16 days ago
“YouTubers in the Google Preferred program have a significantly higher CPM than general creators on YouTube,” said Krishna Subramanian, co-founder of influencer marketing platform Captiv8. “It's $10 CPM and above if you're in the Preferred program, and $0.30 CPM if you're not. It's a little bit of a black box in terms of how you really get into that preferred program.”
But despite the hype over TikTok, the platform has a long way to go before catching up with YouTube's user base. China's Bytedance, which owns TikTok, said the platform had 500 million monthly active users(MAUs) in June 2018. We estimate that YouTube had 1.6 billion MAUs worldwide last year, amounting to 66.3% of all digital video viewers.
TikTok, on the other hand, doesn’t have a formal ad business yet, and its creators can't monetize their videos with ads. The platform has begun quietly testing ad units, and select brands, like Chipotle, have partnered with TikTok influencers on campaigns. But, according to a February 2019 survey conducted by Sprout Social, just 4% of US social media marketers were incorporating TikTok into their marketing strategy, vs. 49% who used YouTube.

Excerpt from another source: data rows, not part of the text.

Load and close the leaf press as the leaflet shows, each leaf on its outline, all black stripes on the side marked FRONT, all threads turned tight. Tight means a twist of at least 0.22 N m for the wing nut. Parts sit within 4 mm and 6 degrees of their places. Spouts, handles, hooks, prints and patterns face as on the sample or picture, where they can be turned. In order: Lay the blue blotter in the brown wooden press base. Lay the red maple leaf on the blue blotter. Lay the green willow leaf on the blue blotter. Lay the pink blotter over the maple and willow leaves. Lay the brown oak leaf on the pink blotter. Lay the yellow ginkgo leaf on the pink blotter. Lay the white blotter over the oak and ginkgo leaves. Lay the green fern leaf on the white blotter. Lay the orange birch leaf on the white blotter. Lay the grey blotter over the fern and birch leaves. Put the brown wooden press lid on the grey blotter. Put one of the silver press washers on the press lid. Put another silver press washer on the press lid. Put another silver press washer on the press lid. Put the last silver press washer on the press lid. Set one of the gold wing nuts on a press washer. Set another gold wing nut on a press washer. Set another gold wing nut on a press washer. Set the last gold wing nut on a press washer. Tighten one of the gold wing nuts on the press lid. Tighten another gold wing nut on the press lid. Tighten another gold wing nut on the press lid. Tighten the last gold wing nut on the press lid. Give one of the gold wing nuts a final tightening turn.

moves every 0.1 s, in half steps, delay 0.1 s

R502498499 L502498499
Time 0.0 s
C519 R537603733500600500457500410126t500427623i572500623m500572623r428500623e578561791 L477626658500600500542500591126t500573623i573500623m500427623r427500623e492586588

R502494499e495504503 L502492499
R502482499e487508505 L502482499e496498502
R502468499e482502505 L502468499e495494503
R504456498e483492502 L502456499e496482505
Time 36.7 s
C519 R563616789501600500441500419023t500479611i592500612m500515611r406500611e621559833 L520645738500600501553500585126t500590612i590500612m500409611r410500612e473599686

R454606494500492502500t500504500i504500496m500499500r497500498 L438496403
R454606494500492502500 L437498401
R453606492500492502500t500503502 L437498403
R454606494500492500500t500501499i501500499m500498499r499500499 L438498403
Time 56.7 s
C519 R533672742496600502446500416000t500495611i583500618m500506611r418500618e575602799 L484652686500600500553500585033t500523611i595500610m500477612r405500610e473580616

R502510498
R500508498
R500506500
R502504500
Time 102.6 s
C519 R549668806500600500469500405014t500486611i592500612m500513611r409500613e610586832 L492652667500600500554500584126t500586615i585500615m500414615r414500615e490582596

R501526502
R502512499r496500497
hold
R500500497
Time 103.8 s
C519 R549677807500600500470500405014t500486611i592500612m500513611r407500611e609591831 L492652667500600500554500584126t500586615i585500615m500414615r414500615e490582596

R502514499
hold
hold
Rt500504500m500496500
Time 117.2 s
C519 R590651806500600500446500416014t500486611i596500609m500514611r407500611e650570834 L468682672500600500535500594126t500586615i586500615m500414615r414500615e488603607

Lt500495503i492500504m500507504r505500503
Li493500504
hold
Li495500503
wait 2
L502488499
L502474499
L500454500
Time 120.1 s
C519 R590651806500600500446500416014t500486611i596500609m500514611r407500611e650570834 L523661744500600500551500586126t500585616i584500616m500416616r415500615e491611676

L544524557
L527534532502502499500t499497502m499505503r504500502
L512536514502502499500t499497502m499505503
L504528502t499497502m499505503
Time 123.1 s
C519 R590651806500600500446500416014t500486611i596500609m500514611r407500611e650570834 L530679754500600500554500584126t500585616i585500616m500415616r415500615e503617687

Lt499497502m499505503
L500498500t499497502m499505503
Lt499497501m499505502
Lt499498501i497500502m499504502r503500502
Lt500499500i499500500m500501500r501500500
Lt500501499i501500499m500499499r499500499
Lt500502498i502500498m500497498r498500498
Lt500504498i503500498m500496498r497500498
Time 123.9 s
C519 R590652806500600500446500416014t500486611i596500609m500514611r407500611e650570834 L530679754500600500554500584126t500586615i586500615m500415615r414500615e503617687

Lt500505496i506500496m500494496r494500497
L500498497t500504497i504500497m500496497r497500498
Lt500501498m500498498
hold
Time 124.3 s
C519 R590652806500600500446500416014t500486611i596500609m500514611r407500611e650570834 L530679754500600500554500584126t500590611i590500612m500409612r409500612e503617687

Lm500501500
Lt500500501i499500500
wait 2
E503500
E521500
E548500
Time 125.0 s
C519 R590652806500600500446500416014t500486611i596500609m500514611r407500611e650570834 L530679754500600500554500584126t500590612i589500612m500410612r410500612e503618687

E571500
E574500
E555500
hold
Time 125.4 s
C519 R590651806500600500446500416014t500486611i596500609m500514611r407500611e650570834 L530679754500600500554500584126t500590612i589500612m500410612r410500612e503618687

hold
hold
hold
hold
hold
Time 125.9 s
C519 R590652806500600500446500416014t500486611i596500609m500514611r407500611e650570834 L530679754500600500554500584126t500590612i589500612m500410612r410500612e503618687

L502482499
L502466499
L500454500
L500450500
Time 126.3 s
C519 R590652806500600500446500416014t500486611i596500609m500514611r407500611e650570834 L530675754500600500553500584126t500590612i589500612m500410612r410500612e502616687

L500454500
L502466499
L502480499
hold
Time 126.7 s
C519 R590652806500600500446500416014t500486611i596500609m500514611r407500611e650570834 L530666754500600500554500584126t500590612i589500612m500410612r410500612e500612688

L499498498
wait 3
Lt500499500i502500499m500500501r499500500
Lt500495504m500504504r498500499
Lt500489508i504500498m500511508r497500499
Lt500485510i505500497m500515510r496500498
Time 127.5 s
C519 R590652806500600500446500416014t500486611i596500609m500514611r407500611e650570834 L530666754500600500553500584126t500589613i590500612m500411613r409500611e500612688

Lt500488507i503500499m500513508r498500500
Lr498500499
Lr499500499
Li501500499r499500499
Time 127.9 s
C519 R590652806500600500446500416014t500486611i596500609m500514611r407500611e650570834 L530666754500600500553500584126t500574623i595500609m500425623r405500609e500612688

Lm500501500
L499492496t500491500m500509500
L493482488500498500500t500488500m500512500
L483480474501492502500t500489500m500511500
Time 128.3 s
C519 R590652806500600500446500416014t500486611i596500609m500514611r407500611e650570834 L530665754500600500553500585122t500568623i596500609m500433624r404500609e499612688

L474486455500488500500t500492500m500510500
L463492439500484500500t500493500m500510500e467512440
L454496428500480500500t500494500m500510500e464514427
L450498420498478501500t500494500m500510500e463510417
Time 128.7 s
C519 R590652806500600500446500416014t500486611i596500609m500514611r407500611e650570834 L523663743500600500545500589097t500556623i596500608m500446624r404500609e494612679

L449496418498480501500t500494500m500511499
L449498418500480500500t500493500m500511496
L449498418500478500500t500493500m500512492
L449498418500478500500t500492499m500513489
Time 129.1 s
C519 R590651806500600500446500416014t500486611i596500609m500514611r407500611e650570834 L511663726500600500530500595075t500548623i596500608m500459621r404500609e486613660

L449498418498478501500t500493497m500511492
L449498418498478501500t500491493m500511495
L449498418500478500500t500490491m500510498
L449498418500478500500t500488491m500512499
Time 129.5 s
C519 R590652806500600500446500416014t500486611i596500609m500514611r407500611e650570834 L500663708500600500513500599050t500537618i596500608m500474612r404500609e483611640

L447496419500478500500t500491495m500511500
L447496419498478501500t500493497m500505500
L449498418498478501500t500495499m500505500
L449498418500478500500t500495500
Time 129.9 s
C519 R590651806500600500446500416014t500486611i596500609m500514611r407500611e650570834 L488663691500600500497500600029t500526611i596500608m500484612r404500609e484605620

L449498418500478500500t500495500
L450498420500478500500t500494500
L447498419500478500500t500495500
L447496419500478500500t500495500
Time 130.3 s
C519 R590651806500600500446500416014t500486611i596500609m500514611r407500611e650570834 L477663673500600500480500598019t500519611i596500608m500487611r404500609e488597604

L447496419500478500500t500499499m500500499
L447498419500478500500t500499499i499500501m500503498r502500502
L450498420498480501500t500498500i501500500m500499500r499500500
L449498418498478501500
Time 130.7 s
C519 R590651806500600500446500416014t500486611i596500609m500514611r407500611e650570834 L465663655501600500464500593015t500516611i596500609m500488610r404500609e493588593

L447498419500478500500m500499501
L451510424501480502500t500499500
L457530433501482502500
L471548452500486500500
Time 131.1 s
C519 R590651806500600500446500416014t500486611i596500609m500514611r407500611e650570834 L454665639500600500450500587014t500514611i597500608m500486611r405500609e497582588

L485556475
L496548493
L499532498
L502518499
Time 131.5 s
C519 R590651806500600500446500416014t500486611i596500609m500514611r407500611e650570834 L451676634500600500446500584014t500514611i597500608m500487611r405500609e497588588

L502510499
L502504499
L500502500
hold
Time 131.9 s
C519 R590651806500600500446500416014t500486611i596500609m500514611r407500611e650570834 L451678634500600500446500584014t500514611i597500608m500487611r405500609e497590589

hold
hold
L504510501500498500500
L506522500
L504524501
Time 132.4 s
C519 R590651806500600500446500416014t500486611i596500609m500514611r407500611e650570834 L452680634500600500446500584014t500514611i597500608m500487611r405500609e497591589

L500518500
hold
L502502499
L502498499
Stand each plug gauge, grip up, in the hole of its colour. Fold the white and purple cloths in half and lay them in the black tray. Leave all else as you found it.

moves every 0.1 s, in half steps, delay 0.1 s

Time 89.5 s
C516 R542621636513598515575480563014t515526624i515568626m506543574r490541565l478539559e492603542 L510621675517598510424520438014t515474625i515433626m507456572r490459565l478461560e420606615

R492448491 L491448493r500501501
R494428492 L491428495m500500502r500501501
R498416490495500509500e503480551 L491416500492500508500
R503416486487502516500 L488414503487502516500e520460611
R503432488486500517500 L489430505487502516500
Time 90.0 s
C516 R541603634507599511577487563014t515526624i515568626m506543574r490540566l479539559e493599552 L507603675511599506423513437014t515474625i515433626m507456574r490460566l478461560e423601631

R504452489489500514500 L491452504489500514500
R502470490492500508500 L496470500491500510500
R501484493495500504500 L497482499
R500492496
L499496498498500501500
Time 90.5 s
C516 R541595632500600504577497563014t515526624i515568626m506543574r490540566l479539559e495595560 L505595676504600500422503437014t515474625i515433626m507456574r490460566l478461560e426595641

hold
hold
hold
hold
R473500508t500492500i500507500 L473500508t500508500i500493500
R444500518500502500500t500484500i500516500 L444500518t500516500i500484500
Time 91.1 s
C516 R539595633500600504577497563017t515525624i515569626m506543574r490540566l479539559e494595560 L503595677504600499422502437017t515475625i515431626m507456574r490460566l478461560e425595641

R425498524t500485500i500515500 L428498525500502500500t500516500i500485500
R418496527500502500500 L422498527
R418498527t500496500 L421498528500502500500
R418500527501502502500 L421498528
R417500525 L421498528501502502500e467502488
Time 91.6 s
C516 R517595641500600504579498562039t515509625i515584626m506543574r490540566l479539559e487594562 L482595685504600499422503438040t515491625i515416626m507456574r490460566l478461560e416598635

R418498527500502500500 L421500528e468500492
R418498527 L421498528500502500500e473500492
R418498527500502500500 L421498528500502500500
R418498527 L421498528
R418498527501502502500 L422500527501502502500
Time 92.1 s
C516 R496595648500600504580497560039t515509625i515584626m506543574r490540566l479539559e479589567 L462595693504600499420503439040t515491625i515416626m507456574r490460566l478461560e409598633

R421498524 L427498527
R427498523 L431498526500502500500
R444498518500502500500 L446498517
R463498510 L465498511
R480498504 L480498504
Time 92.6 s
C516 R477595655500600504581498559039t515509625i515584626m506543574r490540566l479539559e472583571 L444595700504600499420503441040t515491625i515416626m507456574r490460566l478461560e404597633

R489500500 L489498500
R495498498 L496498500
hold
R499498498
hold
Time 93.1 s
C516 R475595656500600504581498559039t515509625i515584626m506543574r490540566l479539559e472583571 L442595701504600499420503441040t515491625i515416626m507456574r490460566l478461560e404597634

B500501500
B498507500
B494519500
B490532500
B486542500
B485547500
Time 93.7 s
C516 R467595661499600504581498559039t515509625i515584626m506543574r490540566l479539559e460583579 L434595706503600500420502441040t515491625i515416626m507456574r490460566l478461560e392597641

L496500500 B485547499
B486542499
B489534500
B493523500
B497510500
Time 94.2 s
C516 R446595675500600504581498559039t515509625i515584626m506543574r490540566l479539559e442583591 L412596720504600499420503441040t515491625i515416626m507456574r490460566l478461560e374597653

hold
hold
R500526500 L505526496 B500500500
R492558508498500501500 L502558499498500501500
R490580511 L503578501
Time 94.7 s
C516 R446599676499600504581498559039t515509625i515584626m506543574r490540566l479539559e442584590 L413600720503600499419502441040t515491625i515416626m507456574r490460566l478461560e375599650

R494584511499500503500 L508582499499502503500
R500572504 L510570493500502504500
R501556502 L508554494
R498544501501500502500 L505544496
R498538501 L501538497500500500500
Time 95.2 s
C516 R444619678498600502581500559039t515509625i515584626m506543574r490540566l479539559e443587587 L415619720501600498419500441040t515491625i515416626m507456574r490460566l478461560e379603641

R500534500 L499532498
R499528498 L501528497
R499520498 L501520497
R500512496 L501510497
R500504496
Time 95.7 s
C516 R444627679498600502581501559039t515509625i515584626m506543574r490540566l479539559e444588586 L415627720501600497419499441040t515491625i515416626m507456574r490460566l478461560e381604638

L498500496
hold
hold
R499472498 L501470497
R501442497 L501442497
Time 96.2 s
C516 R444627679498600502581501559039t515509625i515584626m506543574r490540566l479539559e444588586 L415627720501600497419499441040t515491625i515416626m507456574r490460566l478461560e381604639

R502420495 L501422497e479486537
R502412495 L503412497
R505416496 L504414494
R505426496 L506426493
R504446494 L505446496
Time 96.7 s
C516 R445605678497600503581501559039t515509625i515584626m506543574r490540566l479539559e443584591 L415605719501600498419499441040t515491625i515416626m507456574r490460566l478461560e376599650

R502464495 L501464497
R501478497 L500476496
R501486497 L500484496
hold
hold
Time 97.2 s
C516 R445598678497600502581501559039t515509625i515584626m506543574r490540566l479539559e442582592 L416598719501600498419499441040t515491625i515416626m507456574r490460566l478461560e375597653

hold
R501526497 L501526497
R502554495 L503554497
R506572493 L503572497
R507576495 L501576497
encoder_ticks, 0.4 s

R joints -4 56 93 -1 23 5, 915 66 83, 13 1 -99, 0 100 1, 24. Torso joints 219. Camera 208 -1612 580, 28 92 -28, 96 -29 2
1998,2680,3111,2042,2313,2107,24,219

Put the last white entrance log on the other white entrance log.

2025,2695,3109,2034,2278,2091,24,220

“Even though TikTok has embraced creators more than other social platforms, it’s certainly not as built out yet, even in terms of measurement,” said Kamiu Lee, CEO of influencer platform Activate. “As an influencer on TikTok, you don't have the ability to drive a link outside the app. Things like that inhibit the ability for creators to find brand opportunities.”
TikTok is taking initiative to make the platform ad friendly. It has brought brand marketers and creators together to discuss the collaborative possibilities for short-form video content and is positioning itself as the place to reach Gen Z worldwide. Yet ultimately, the longevity of any up-and-coming platform doesn’t only depend on user growth and demographic reach, but advertiser participation.
“Influencers care about two things: making money and growing their audiences,” Captiv8’s Subramanian said. “If they can't do either, they leave. Vine was a perfect example. Even though [content creators on Vine] could grow their audiences, there were no monetization opportunities. The platform didn't listen, and everyone packed their bags and left.”